Four years ago, we calculated the "equilibrium price" of NG for the US using data and full-cycle economic analyses. The calculation was done to find the required price for a company to get a return on its investment. We used "activation index" -how many dollars are required to deliver one Mcfd NG plus the observed production decline rates and the reported operating costs. For the US as a whole, the average equilibrium price was about $2.50, but such average pricing is of little use because local equilibrium prices ranged from $l/Mcf to $4.75/Mcf.
Calculating the national equilibrium price is an enormous headache to gather the required data. Yet, the equilibrium price would probably not result in much difference in the price. This is why, four years ago, we said that if anybody can bring liquefied natural gas (LNG) in the US for $3.50/Mcf would find a very inviting market share. Several companies acted on this advice.
What about domestic production?
Nothing shows the maturity of the US oil and gas business than the hopelessness of substantially increasing domestic production no matter how much drilling is done and no matter how much politicians exhort the virtues of "energy independence." Maturity in petroleum production implies several factors in a combination of one, two or all three factors: reservoir pressure decline, water influx into the production zone or exploitation of less and less geologically attractive zones. Simply stated, it takes 200 to 250 successful oil wells in the continental US to equal the production of one average Saudi Arabian well.
For NG, the situation is actually equally bleak if not worse. For the last four years, the number of rigs drilling for gas increased from a little less than 700 to almost 1 ,200-a 70% increase. And yet, NG production has remained flat to slightly declining.
The geological and physical requirements for increased production are simply no longer there. The increase in drilling activity, fueled by the recent unprecedented NG price increases, is barely slowing down the inevitable decline of domestic production.

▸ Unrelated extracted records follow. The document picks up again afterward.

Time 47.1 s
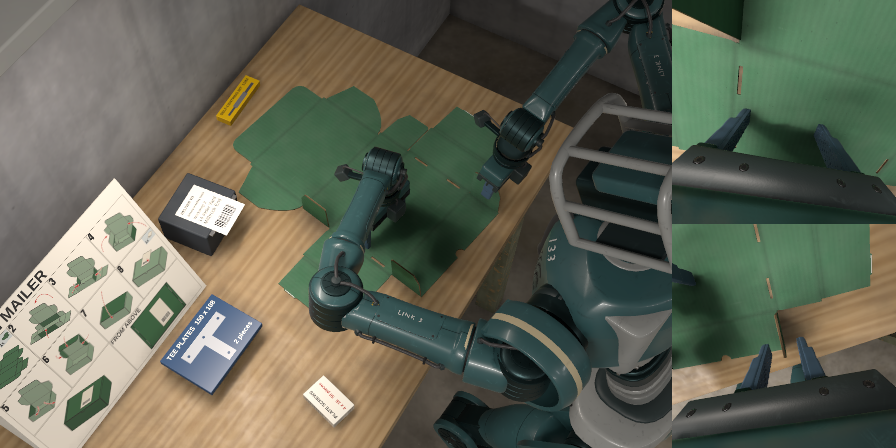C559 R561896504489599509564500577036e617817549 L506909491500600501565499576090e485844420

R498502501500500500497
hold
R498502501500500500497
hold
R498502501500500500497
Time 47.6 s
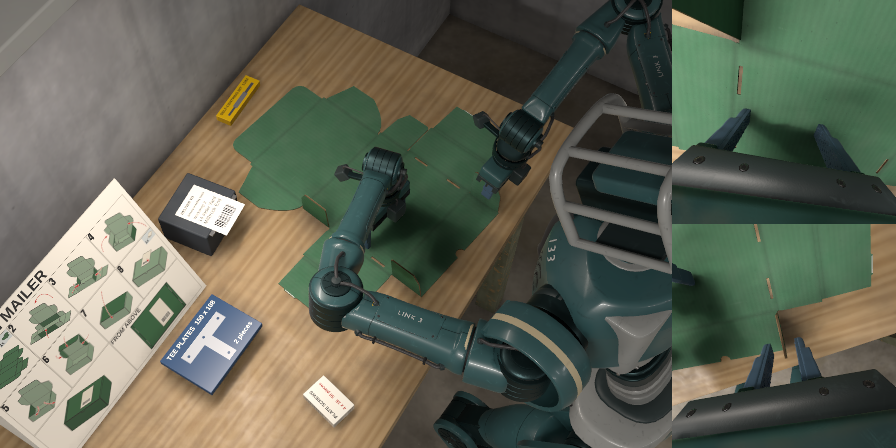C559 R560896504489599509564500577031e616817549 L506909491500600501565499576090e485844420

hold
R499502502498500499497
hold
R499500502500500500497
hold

So what does this mean for gas users and investors? Get used to volatility. Now that NG prices are declining, we believe they could fall yet further. But don't be surprised if NG prices increase to $16+ if we have a hot summer and/ or a cold winter. This volatility will continue until the US begins receiving on a regular daily doses-several billion cubic feet (Bcf)-of LNG. Importing LNG is the only answer to US' predicament but the solution is at least two years away.
US is not alone on NG issues.
The UK, the world's other major deregulated gas market, is experiencing similar problemsdeclining domestic production and how to secure supply in advance of completion of major import facilities.Likewise, the UK is also experiencing highly volatile NG prices driven by winter supply (or lack of it), with more substantial seasonal swing than in the US. The forward price curves for NG in the UK and US suggest such price volatility will persist, at least until 2008 when new LNG (and pipeline in the case of the UK) import facilities become functional (Fig. 1).

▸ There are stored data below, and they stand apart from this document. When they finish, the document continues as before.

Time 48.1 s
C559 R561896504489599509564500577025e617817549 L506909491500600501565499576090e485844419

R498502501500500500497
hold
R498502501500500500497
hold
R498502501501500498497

In 2006, the security of LNG supplies over pipeline supplies from third-party countries was highlighted by two events in Europe:
• Ukraine and Russia disputes in January 2006 led to brief cuts in Russian supplies to continental Europe.
• Inability of the Interconnector (Bacton to Zeebrugge) pipeline connecting UK with mainland Europe to respond to market forces and supply gas shortfalls in the UK's deregulated market at premium prices with gas from substantially regulated markets of continental Europe in spite of pipeline capacity being available.
The latter issue has caused several NG price spikes in UK between October 2005 and March 2006. Price spike in March were made worse by a fire in the UK's largest gas storage reservoir (Centrica's Rough field), taking the facility offline for several months. On March 13,2006, UK NG prices at the National Balancing Point (NBP) rose from 60 pence/therm (~$10.5/MMBtu) to 200 penceltherm (~$35/MMBtu) across the day. With the new LNG receiving terminals and direct pipelines from Norway (2008), the UK's dependence on controlled continental European gas market behaviors will become less important.
State of NG
NG is the world's second largest source of primary energy. It accounts for about 23% the total world energy demand, currently estimated at 450 quads (quadrillion Btu). By coincidence, one quad is also very near one trillion cubic feet (Tcf). Thus, the world consumes approximately 100 Tcf ofNG. In addition, NG also provides about 23% of the US' energy consumption, which is about 105 quads.
NG is the cleanest burning fossil fuel and produces less emissions and pollutants than crude oil or coal. Since the early 1970s, NG world reserves have steadily increased at an annual rate of 5%. Similarly, the number of countries with known reserves has also increased from around 40 in 1960 to about 85 presently.
While NG abounds throughout the world, facilities to receive and distribute this product to market are limited. These facilities include pipelines across land masses and LNG transports across the oceans. Once new LNG facilities come online in the US, starting in late 2007 or early 2008, NG will undoubtedly emerge as the dominant fuel, first for power generation then, in the longer-term for transportation-a far more demanding energy transition.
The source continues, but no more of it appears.